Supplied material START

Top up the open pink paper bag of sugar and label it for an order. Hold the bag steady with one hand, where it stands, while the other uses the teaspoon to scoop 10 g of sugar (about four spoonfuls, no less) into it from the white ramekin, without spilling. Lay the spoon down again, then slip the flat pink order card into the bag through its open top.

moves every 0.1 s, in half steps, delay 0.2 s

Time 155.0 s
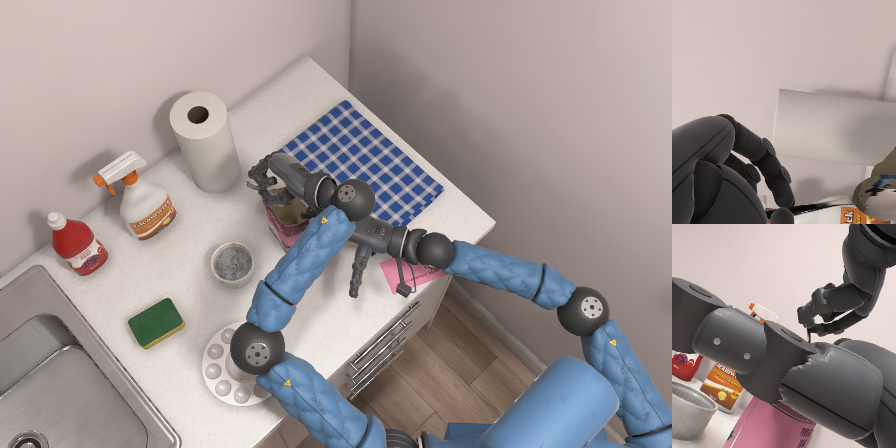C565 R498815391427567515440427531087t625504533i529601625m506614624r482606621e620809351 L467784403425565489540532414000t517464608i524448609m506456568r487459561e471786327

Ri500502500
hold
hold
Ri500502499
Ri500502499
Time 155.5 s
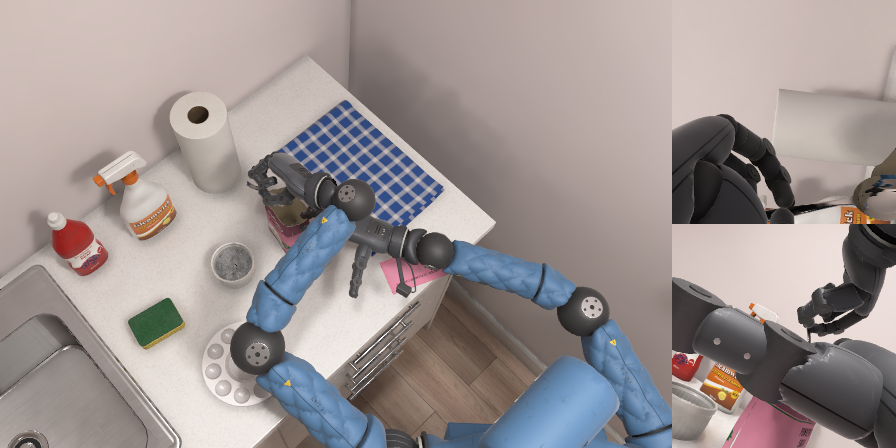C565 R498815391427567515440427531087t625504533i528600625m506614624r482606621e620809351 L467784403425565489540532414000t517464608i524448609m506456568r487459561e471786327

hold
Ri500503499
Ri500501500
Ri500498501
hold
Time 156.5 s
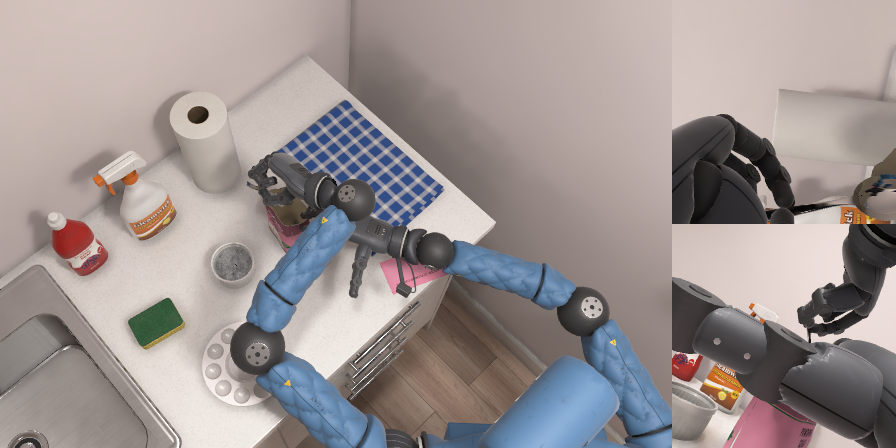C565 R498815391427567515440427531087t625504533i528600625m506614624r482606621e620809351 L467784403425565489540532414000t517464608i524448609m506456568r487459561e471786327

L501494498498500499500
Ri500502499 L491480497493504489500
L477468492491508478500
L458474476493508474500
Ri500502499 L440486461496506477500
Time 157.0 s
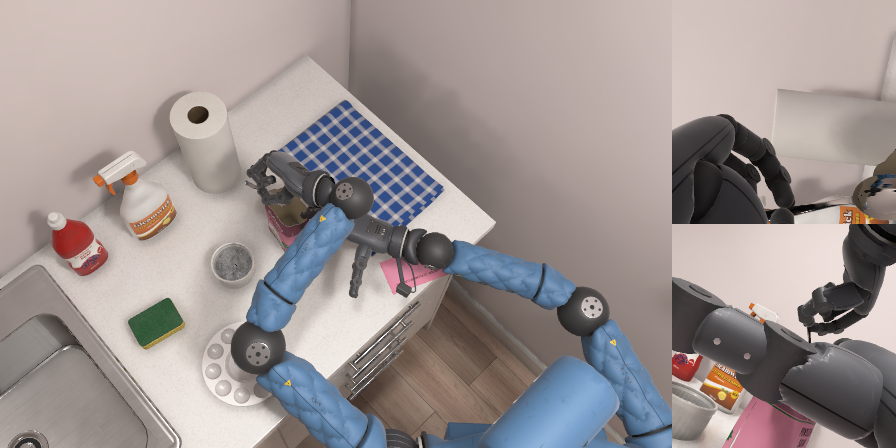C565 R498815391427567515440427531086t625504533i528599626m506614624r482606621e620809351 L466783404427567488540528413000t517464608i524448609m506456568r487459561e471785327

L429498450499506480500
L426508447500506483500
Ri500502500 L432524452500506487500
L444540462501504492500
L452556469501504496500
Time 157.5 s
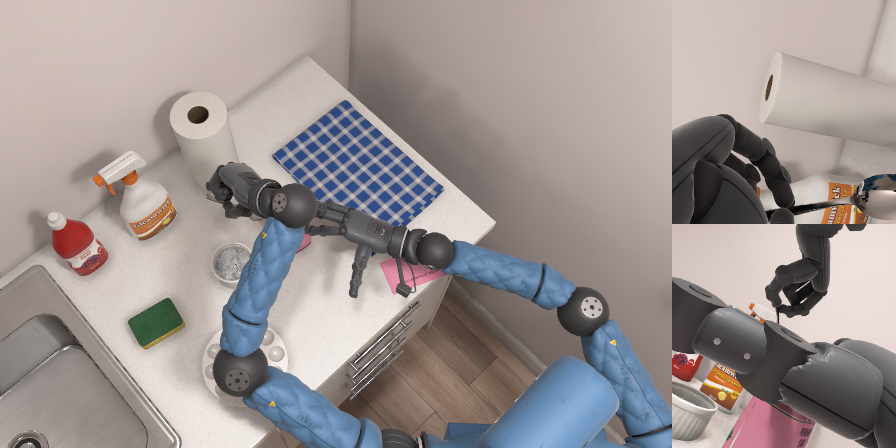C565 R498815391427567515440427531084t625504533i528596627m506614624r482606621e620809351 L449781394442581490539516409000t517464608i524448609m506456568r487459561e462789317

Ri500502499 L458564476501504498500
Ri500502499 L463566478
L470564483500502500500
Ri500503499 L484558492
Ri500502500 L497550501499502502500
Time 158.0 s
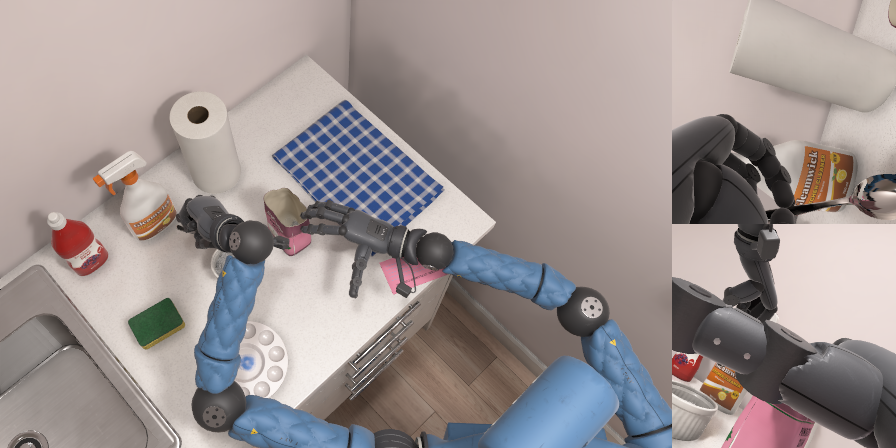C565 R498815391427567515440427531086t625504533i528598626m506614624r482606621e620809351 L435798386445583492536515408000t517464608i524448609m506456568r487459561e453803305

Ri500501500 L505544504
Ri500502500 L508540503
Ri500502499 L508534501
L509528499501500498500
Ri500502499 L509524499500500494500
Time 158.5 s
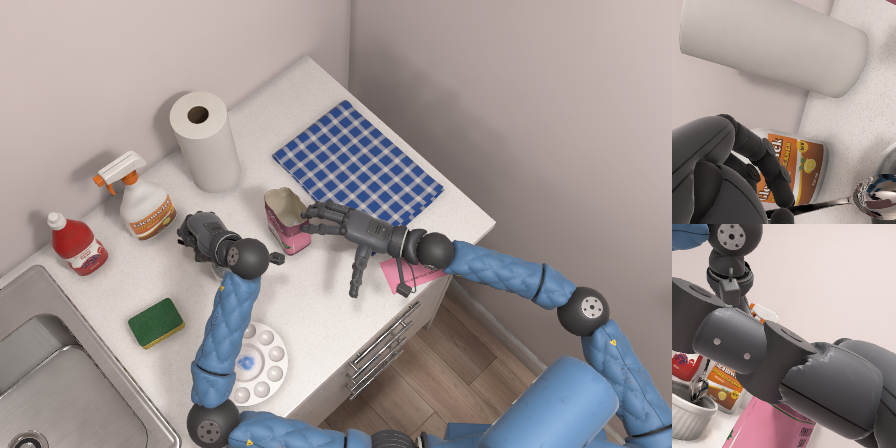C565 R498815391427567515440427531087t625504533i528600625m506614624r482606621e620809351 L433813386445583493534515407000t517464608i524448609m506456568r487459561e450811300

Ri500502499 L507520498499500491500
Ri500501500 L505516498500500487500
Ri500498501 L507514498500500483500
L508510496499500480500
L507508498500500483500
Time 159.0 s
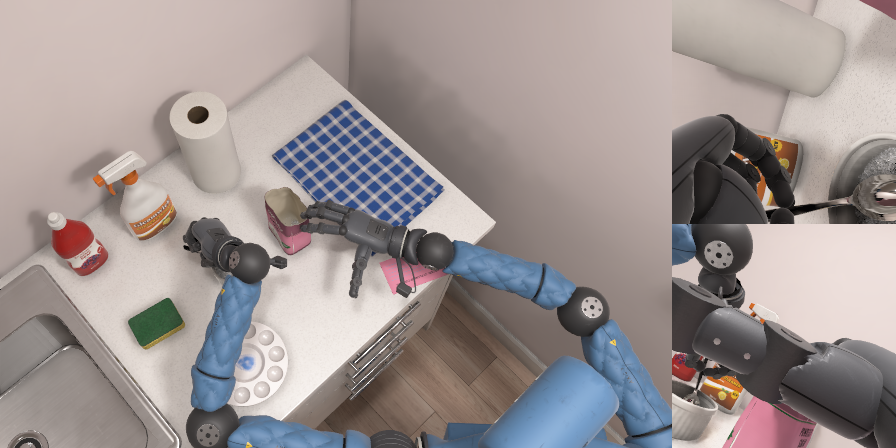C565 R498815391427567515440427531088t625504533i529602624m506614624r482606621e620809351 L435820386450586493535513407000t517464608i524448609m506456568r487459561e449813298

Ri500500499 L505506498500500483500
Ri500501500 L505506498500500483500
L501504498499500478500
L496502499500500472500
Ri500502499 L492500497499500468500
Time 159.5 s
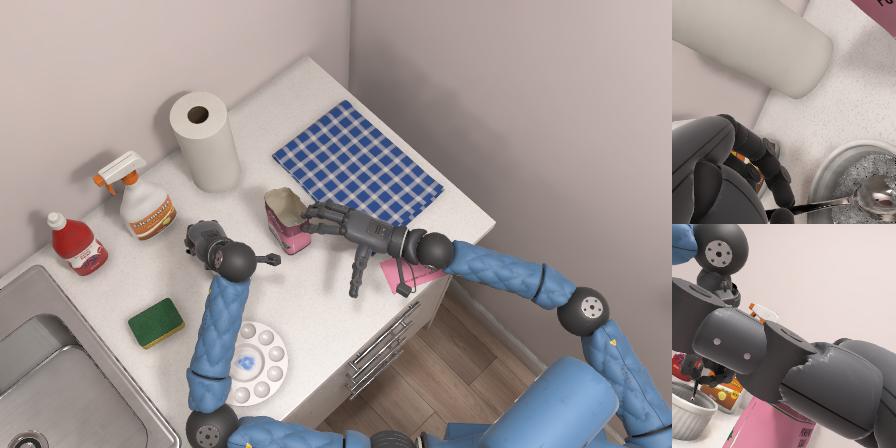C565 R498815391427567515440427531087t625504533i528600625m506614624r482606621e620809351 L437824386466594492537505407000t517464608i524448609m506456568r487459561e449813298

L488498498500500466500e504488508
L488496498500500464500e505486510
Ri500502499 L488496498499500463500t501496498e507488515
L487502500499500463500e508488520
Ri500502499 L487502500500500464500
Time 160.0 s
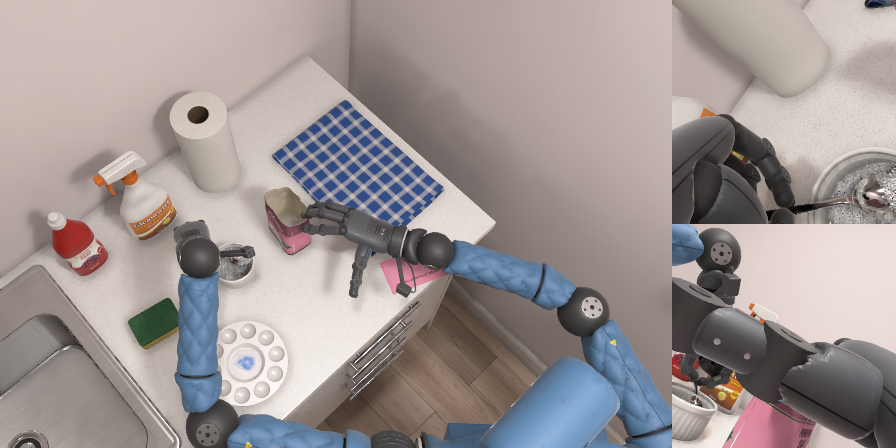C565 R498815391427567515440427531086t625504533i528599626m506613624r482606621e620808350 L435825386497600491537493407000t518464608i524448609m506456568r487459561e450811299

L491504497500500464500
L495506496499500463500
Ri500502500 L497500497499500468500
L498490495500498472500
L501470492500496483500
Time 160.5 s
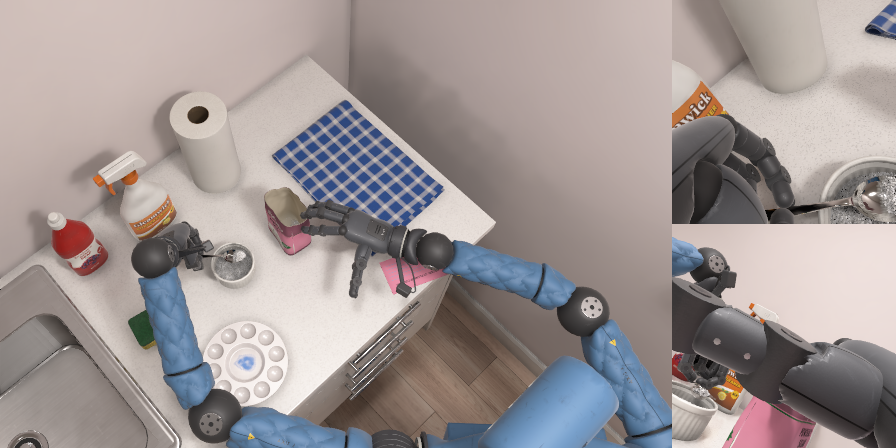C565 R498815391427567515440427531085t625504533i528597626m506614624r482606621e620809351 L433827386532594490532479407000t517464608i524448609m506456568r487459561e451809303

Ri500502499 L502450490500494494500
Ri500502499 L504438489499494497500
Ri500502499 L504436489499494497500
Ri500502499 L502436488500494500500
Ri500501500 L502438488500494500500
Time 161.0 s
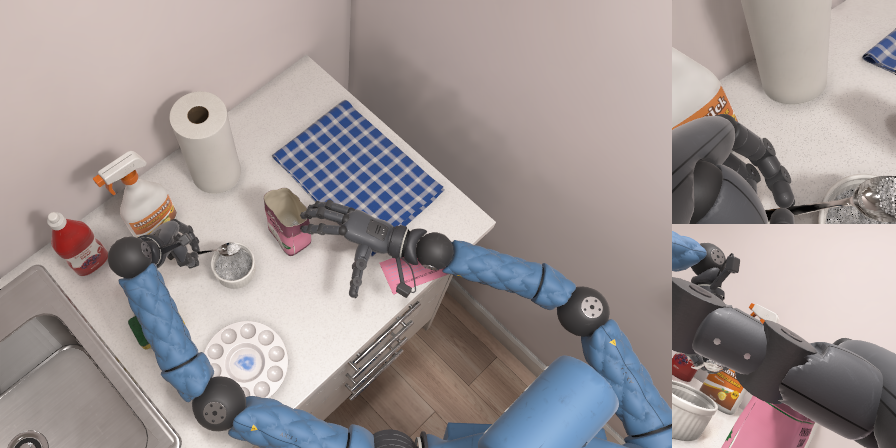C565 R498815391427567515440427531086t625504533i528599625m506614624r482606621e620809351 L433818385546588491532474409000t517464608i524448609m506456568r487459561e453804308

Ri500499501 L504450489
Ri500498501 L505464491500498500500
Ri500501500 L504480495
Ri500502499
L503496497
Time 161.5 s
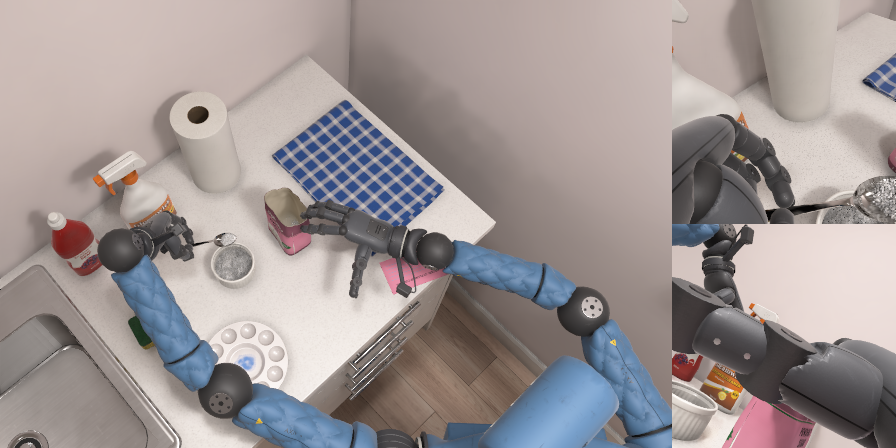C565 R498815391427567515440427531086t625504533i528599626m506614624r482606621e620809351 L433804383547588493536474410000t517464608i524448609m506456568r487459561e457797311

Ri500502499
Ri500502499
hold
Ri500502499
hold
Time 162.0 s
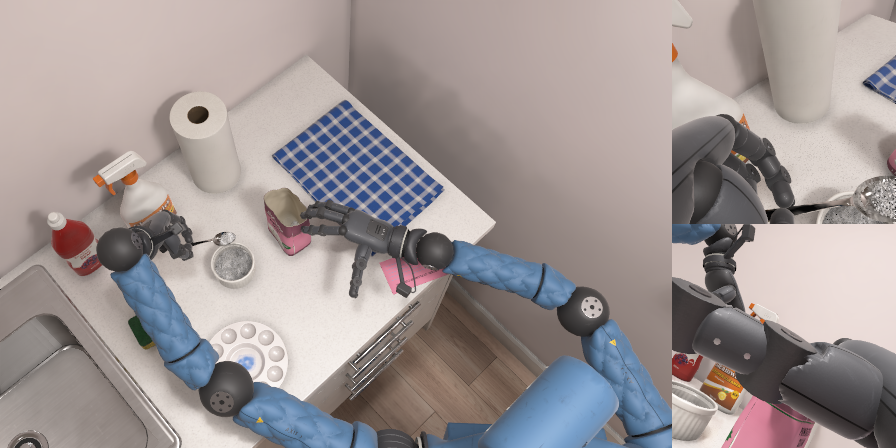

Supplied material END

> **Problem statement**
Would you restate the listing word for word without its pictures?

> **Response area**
Top up the open pink paper bag of sugar and label it for an order. Hold the bag steady with one hand, where it stands, while the other uses the teaspoon to scoop 10 g of sugar (about four spoonfuls, no less) into it from the white ramekin, without spilling. Lay the spoon down again, then slip the flat pink order card into the bag through its open top.

moves every 0.1 s, in half steps, delay 0.2 s

Time 155.0 s
C565 R498815391427567515440427531087t625504533i529601625m506614624r482606621e620809351 L467784403425565489540532414000t517464608i524448609m506456568r487459561e471786327

Ri500502500
hold
hold
Ri500502499
Ri500502499
Time 155.5 s
C565 R498815391427567515440427531087t625504533i528600625m506614624r482606621e620809351 L467784403425565489540532414000t517464608i524448609m506456568r487459561e471786327

hold
Ri500503499
Ri500501500
Ri500498501
hold
Time 156.5 s
C565 R498815391427567515440427531087t625504533i528600625m506614624r482606621e620809351 L467784403425565489540532414000t517464608i524448609m506456568r487459561e471786327

L501494498498500499500
Ri500502499 L491480497493504489500
L477468492491508478500
L458474476493508474500
Ri500502499 L440486461496506477500
Time 157.0 s
C565 R498815391427567515440427531086t625504533i528599626m506614624r482606621e620809351 L466783404427567488540528413000t517464608i524448609m506456568r487459561e471785327

L429498450499506480500
L426508447500506483500
Ri500502500 L432524452500506487500
L444540462501504492500
L452556469501504496500
Time 157.5 s
C565 R498815391427567515440427531084t625504533i528596627m506614624r482606621e620809351 L449781394442581490539516409000t517464608i524448609m506456568r487459561e462789317

Ri500502499 L458564476501504498500
Ri500502499 L463566478
L470564483500502500500
Ri500503499 L484558492
Ri500502500 L497550501499502502500
Time 158.0 s
C565 R498815391427567515440427531086t625504533i528598626m506614624r482606621e620809351 L435798386445583492536515408000t517464608i524448609m506456568r487459561e453803305

Ri500501500 L505544504
Ri500502500 L508540503
Ri500502499 L508534501
L509528499501500498500
Ri500502499 L509524499500500494500
Time 158.5 s
C565 R498815391427567515440427531087t625504533i528600625m506614624r482606621e620809351 L433813386445583493534515407000t517464608i524448609m506456568r487459561e450811300

Ri500502499 L507520498499500491500
Ri500501500 L505516498500500487500
Ri500498501 L507514498500500483500
L508510496499500480500
L507508498500500483500
Time 159.0 s
C565 R498815391427567515440427531088t625504533i529602624m506614624r482606621e620809351 L435820386450586493535513407000t517464608i524448609m506456568r487459561e449813298

Ri500500499 L505506498500500483500
Ri500501500 L505506498500500483500
L501504498499500478500
L496502499500500472500
Ri500502499 L492500497499500468500
Time 159.5 s
C565 R498815391427567515440427531087t625504533i528600625m506614624r482606621e620809351 L437824386466594492537505407000t517464608i524448609m506456568r487459561e449813298

L488498498500500466500e504488508
L488496498500500464500e505486510
Ri500502499 L488496498499500463500t501496498e507488515
L487502500499500463500e508488520
Ri500502499 L487502500500500464500
Time 160.0 s
C565 R498815391427567515440427531086t625504533i528599626m506613624r482606621e620808350 L435825386497600491537493407000t518464608i524448609m506456568r487459561e450811299

L491504497500500464500
L495506496499500463500
Ri500502500 L497500497499500468500
L498490495500498472500
L501470492500496483500
Time 160.5 s
C565 R498815391427567515440427531085t625504533i528597626m506614624r482606621e620809351 L433827386532594490532479407000t517464608i524448609m506456568r487459561e451809303

Ri500502499 L502450490500494494500
Ri500502499 L504438489499494497500
Ri500502499 L504436489499494497500
Ri500502499 L502436488500494500500
Ri500501500 L502438488500494500500
Time 161.0 s
C565 R498815391427567515440427531086t625504533i528599625m506614624r482606621e620809351 L433818385546588491532474409000t517464608i524448609m506456568r487459561e453804308

Ri500499501 L504450489
Ri500498501 L505464491500498500500
Ri500501500 L504480495
Ri500502499
L503496497
Time 161.5 s
C565 R498815391427567515440427531086t625504533i528599626m506614624r482606621e620809351 L433804383547588493536474410000t517464608i524448609m506456568r487459561e457797311

Ri500502499
Ri500502499
hold
Ri500502499
hold
Time 162.0 s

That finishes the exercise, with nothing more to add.